The top plot shown above was created for data with a uniform distribution. The standard deviation for this data was so large that none of the values were considered to be outliers.
The middle plot was created for data with a more normal distribution and approximately half the variance or a reduction in the standard deviation of approximately 1.414. In this case, the two circles on the right represent outliers.
The bottom plot was created for data with another reduction in standard deviation of approximately 1.414. Eight to ten values were considered to be outliers in this case.
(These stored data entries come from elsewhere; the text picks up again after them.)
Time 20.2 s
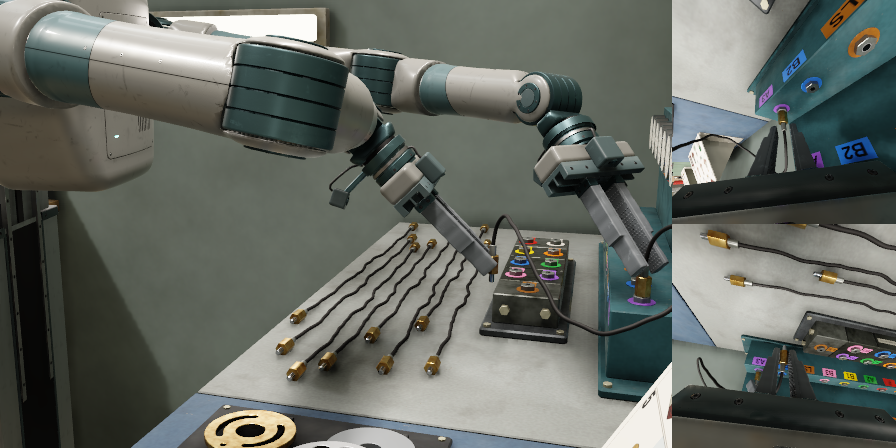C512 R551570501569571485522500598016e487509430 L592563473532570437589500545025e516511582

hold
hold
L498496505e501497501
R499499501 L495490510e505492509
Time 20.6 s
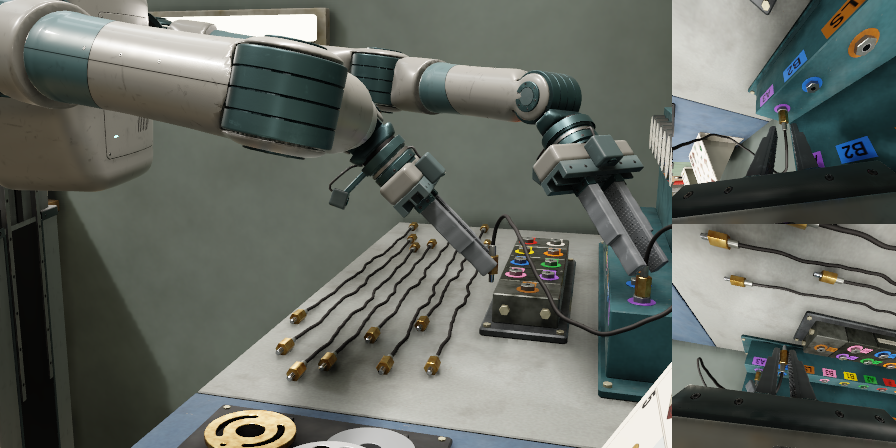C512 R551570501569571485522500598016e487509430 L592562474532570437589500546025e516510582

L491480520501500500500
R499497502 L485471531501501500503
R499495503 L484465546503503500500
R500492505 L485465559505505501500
Because the circles overlap, it is not possible to count the exact number of outliers.
The Axes.boxplot method refers to outliers as fliers.
You can change the symbol used to show outliers with the sym keyword. This is illustrated by the following code.
#Create three datasets with different spreads and with outliers.
g01 = normalRandomGenerator(dataLength=99,numberSamples=1,
lowLim=10,highLim=70,seed=2) + [68.5] + [80] + [90]
g02 = normalRandomGenerator(dataLength=9999,numberSamples=2,
lowLim=10,highLim=70,seed=2) + [68.5] + [80] + [90]
g03 = normalRandomGenerator(dataLength=9999,numberSamples=4,
lowLim=10,highLim=70,seed=2) + [68.5] + [80] + [90]
#Create a figure with three rows and two columns
fig,axes = plt.subplots(3,2,figsize=(4,4))
#Call the plotHistAndBox function to process the first dataset
plotHistAndBox(g01,axes,axesRow=0,multiDim=True)
#Process the second dataset
plotHistAndBox(g02,axes,axesRow=1,multiDim=True,sym='+')
#Process the third dataset
plotHistAndBox(g03,axes,axesRow=2,multiDim=True,sym='D')
axes[0,0].grid(True)
axes[0,1].grid(True)
axes[1,0].grid(True)
axes[1,1].grid(True)
axes[2,0].grid(True)
axes[2,1].grid(True)
plt.tight_layout()
plt.show()
This is the same data as in the previous example. There are no outliers in the top box plot shown above. The symbol for outliers in the middle box plot is set to '+'. The symbol for outliers in the bottom box plot is set to 'D' for diamond.
The following code illustrates the effect of the showmeans, meanline, and showbox arguments.
#Create a skewed dataset with outliers.
g01 = normalRandomGenerator(dataLength=10000,
numberSamples=3,lowLim=5,highLim=50,seed=1)
g02 = normalRandomGenerator(dataLength=7000,
numberSamples=2,lowLim=20,highLim=80,seed=2)
g03 = normalRandomGenerator(dataLength=4000,
numberSamples=1,lowLim=30,highLim=90,seed=3)
g04 = g01 + g02 + g03 +[100] + [110] + [120]
#Create a figure with three rows and two columns
fig,axes = plt.subplots(3,2,figsize=(4,4))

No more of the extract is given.